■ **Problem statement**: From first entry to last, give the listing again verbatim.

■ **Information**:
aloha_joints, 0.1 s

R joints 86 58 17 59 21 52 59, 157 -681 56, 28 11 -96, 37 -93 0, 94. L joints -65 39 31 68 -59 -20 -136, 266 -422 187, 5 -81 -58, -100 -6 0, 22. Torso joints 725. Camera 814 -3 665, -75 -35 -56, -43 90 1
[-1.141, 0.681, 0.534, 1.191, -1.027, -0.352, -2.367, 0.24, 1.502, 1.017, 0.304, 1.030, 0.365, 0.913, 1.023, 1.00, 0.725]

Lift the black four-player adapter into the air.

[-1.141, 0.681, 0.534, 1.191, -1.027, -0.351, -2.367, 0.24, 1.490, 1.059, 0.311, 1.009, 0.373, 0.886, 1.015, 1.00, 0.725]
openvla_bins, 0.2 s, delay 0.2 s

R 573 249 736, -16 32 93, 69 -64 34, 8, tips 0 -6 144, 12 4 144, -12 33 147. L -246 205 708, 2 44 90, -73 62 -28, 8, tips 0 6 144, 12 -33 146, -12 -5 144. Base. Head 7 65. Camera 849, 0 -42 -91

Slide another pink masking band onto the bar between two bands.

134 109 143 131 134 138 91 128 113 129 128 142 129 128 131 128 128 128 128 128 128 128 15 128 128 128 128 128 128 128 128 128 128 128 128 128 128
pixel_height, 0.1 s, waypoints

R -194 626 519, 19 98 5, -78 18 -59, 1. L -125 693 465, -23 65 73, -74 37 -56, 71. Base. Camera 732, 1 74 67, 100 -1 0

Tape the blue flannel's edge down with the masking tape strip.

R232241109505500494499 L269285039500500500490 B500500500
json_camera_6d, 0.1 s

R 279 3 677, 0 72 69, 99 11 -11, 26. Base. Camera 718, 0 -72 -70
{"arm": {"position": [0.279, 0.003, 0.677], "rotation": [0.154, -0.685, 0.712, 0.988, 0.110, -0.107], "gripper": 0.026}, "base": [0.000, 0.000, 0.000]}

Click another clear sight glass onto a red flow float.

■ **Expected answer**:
aloha_joints, 0.1 s

R joints 86 58 17 59 21 52 59, 157 -681 56, 28 11 -96, 37 -93 0, 94. L joints -65 39 31 68 -59 -20 -136, 266 -422 187, 5 -81 -58, -100 -6 0, 22. Torso joints 725. Camera 814 -3 665, -75 -35 -56, -43 90 1
[-1.141, 0.681, 0.534, 1.191, -1.027, -0.352, -2.367, 0.24, 1.502, 1.017, 0.304, 1.030, 0.365, 0.913, 1.023, 1.00, 0.725]

Lift the black four-player adapter into the air.

[-1.141, 0.681, 0.534, 1.191, -1.027, -0.351, -2.367, 0.24, 1.490, 1.059, 0.311, 1.009, 0.373, 0.886, 1.015, 1.00, 0.725]
openvla_bins, 0.2 s, delay 0.2 s

R 573 249 736, -16 32 93, 69 -64 34, 8, tips 0 -6 144, 12 4 144, -12 33 147. L -246 205 708, 2 44 90, -73 62 -28, 8, tips 0 6 144, 12 -33 146, -12 -5 144. Base. Head 7 65. Camera 849, 0 -42 -91

Slide another pink masking band onto the bar between two bands.

134 109 143 131 134 138 91 128 113 129 128 142 129 128 131 128 128 128 128 128 128 128 15 128 128 128 128 128 128 128 128 128 128 128 128 128 128
pixel_height, 0.1 s, waypoints

R -194 626 519, 19 98 5, -78 18 -59, 1. L -125 693 465, -23 65 73, -74 37 -56, 71. Base. Camera 732, 1 74 67, 100 -1 0

Tape the blue flannel's edge down with the masking tape strip.

R232241109505500494499 L269285039500500500490 B500500500
json_camera_6d, 0.1 s

R 279 3 677, 0 72 69, 99 11 -11, 26. Base. Camera 718, 0 -72 -70
{"arm": {"position": [0.279, 0.003, 0.677], "rotation": [0.154, -0.685, 0.712, 0.988, 0.110, -0.107], "gripper": 0.026}, "base": [0.000, 0.000, 0.000]}

Click another clear sight glass onto a red flow float.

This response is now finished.